Bus ride with a stranger
As Russia continued to encroach, sirens sounded several times a day signaling another missile had been fired. Beregovska would run to the basement cellar, unsure whether the next target would be her home.
Many of her friends had already fled. More than two million Ukrainians have left the country, according to the Associated Press, though many have encountered challenges escaping along dangerous routes.
Beregovska’s mother began trying to get her daughter, a U.S. citizen, out of Ukraine, while her grandfather also started making arrangements with a family friend who lived in Kyiv who offered to help.
On Monday, Beregovska boarded a bus with the woman and her 7-year-old child, whom she had never met.

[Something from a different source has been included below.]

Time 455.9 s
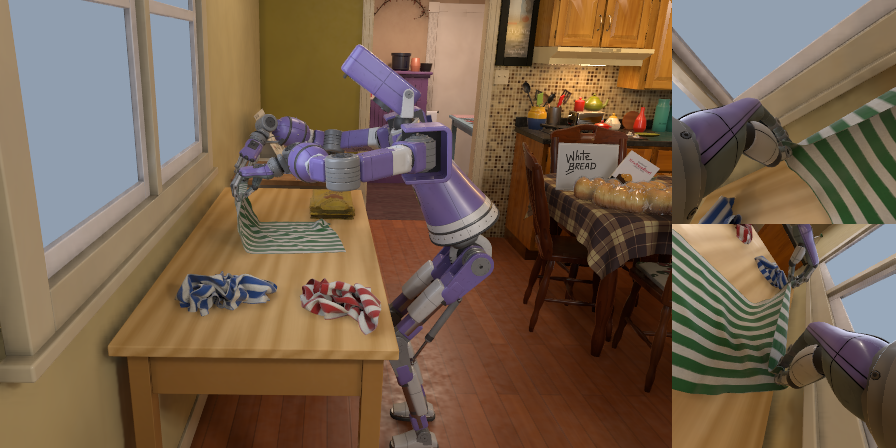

Her grandparents had given her a backpack filled with bread, homemade pie and store bought snacks. She also had $1,000 in cash, immigration documents and the suitcase with the yellow and blue ribbons. It had drops of blood from Beregovska’s grandmother who had hurt herself cutting the colorful strands with a knife. The blood had discolored part of the blue, turning it a deep red and black, matching the flag of the Ukrainian Insurgent Army, which her father’s grandfather had fought for decades ago.
“We thought this must mean something,” she said.
Crossing the Polish border
The drive to the Polish border took three hours, much longer than it normally would. Beregovska watched her homeland pass by. Children on the bus screamed as others paced.
Once they arrived, they spent another 18 hours sitting on the bus waiting to get across the border.
“We had no idea how long we would be there,” Beregovska said.
She slept four hours Tuesday night as border patrol agents checked the immigration documents of loads of people on buses. Sirens sounded throughout the night.
She listened to other people’s stories of fleeing and played a word game with other children to pass the time.
Eventually an agent checked their bus and they were on their way to Warsaw.
“It was unbelievable luck that she was able to clear Poland in two days,” Ladokhin said.
She arrived in Warsaw and stayed with a professor that Ladokhin’s mother knew who had volunteered to help people fleeing.
Beregovska and the woman from Kyiv slept only a few hours that night.
“We just became friends because of the situation,” she said.
At 3 a.m. Wednesday, they left for Warsaw Chopin Airport. When an airline employee tried to stop the woman and her 7-year-old child from boarding, Beregovska said she started panicking.
“I understood that I had to do something and I just started talk,” she said.
The 12-year-old explained the vaccination status of the woman, who does not speak English. By intervening and clarifying that the woman had the necessary documents, they were able to catch their flight with just minutes to spare.
New chapter in Missouri
After landing in London, they went on to Chicago and finally arrived in Kansas City Wednesday evening.
The 12-year-old is now with her father in Kansas City and plans on staying with her mother in Kirksville, Missouri, where she will attend school.
She wants to teach others about Ukraine’s history and why she keeps her blue and yellow ribbons close.
“During our whole history, there were people who fought for our independence and from the very start there were people who wanted to force our country into submission,” Beregovska said during a phone interview at her father’s home.
“But they will not succeed,” Ladokhin declared over the phone’s speaker.
“No, they will not,” Beregovska agreed.
As she was settling in, she also called her grandparents. While she knows she had to leave Ukraine, she worries about them.
“They said they missed me. They missed talking to me and missed me walking around the house. And I missed them too,” she said. “I will come back no matter what.”